Last Updated on by
It’s amusing how Big Data is knocking doors these days and so it took a while to settle down with the overwhelming response on the previous post. Here’s the next one.
a) Notes that applied to the previous batch apply here too.
b) Only public data gets crawled in the process and robots.txt is strictly adhered to.
- We’d like to know what’s going on in the home appliances industry within these countries concerning these brands. Please get us all the data you come across on forums, blogs, news, or other reviews.
- We are into building a product-centric search engine. Keep collecting product catalogs from this huge list of sites that we give you. But what’s more important is sticking to this deeply involved schema we suggest. Oh wow! you can discover sites as well? Bring it on..
- Currently, we have a big team of data entry guys who manually search for relevant real estate listings in our target cities. Since we’d like to get this automated, please acquire data from all of these real-estate websites.
- We are in the process of building an Expedia for oceans and seas. Since the websites on our list are not just plain HTML, please help us collect all shipping lines and sea routes from these websites daily.
- I’m building a travel search engine. Yes, there are many already out there but we bring an added layer of social and some machine learning on the ground data. To facilitate this idea, we are interested in gathering hotel addresses and reviews, destination reviews, traveler photos, and author profiles across the major travel websites.
- We are aiming to become a single database for all reviews- products or travel. On top of that, we would also like to add a categorization layer so please get us all relevant data from various sites with these markups.
- I would ultimately like all postings by a user and originating URL that correlate with selected shopping sites I provide like Amazon, Victoria Secrets, Etsy, etc, and so would like to collect as many feeds as possible from this popular content sharing website.
- We are into all things tech. We have a variety of projects that range from getting all the tech questions ever asked on tech forums to get the list of all file extensions from around the web. Not many record-level details required here but all are in the name for us. Speed is prime so quick turnaround is appreciated.
- We are looking to crawl a bunch of HTML pages and track server response codes.
- We would like to track any news on these car models in this particular country. Please provide a data dump of the same every 2 days.

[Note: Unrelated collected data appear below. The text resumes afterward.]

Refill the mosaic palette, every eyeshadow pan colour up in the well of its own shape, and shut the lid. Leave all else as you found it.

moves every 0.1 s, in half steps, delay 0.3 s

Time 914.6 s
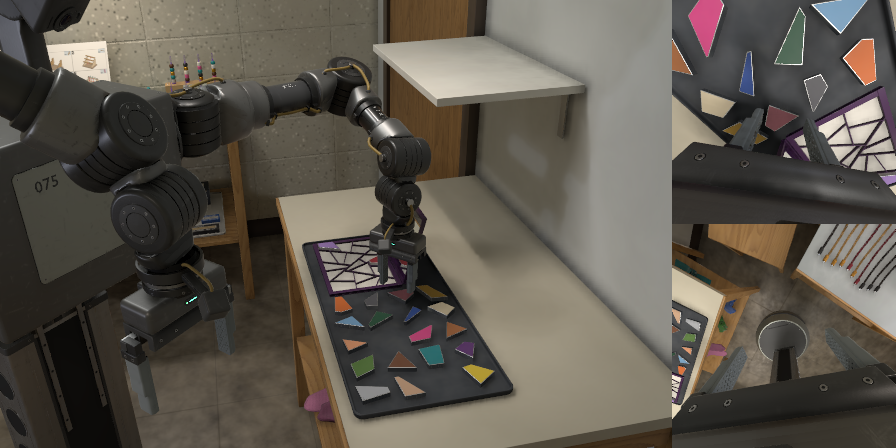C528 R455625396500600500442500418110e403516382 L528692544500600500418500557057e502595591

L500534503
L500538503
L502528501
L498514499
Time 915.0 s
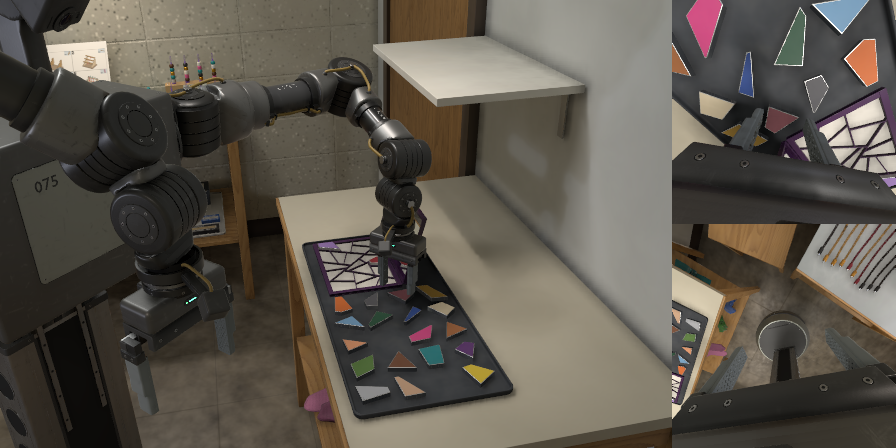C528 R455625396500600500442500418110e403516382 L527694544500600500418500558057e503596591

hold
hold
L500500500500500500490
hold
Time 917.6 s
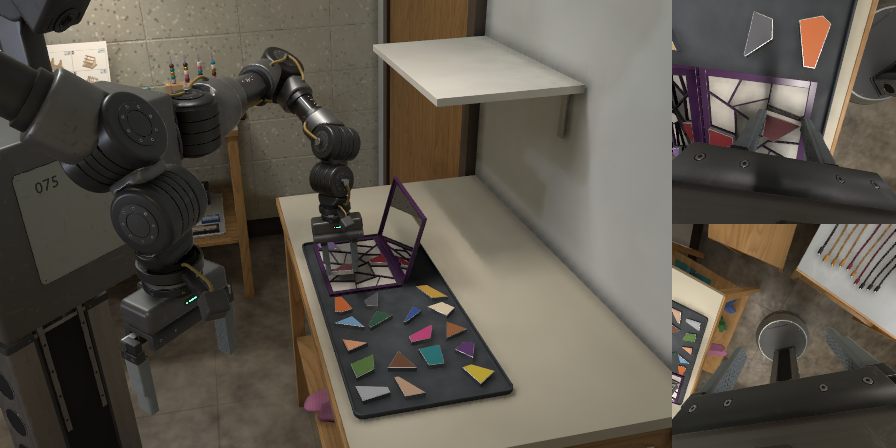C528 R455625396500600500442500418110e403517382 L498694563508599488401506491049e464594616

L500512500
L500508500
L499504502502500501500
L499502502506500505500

- Crawl about 100 e-commerce websites to bring together product images. Using this, we’d like to analyze what kind of products are appealing to the audience these days.
- Get me product feeds from the Indian E-commerce market with all product-level details and specifications. I need this to build an analytics engine.
- I have a simple one-time request. Please compile a database of all business listings in my locality.
- We measure the marketing performances of enterprises and optimize their marketing budgets. For one of such projects, we would like to track a few mobile handsets every week. We would like to see the different levels of pricing/financing options available as well as how the ratings vary.
- We have built a lot of crawlers ourselves and are just not happy with the way we have done it. We are looking for a solution that can eventually crawl more than 5000 retail sites. We will use this data to deliver innovative software solutions.
- We perform a lot of competitive intelligence internally for our clients and are looking for a more automated solution where we can feed in keywords, and query the data depending on client requirements. So also index the data that you deliver.
- We have built a profiling system for lawyers based on several parameters. To enable this, we research the web extensively. Our researchers simply Google using the lawyer’s name and about 100 relevant keywords for each to fetch the results that can go into our system. We need a solution like yours to automate the process and summarize the retrieved data in an easily editable format.
- We provide some thought-provoking content to our readers from politics, sports, and other everyday things. Editorial being our strength, we would like a solution to facilitate all this content based on some keywords that we provide to you.
- We are interested in making a semantic job search engine for which we would like to acquire all job listings from these sources and catalog them.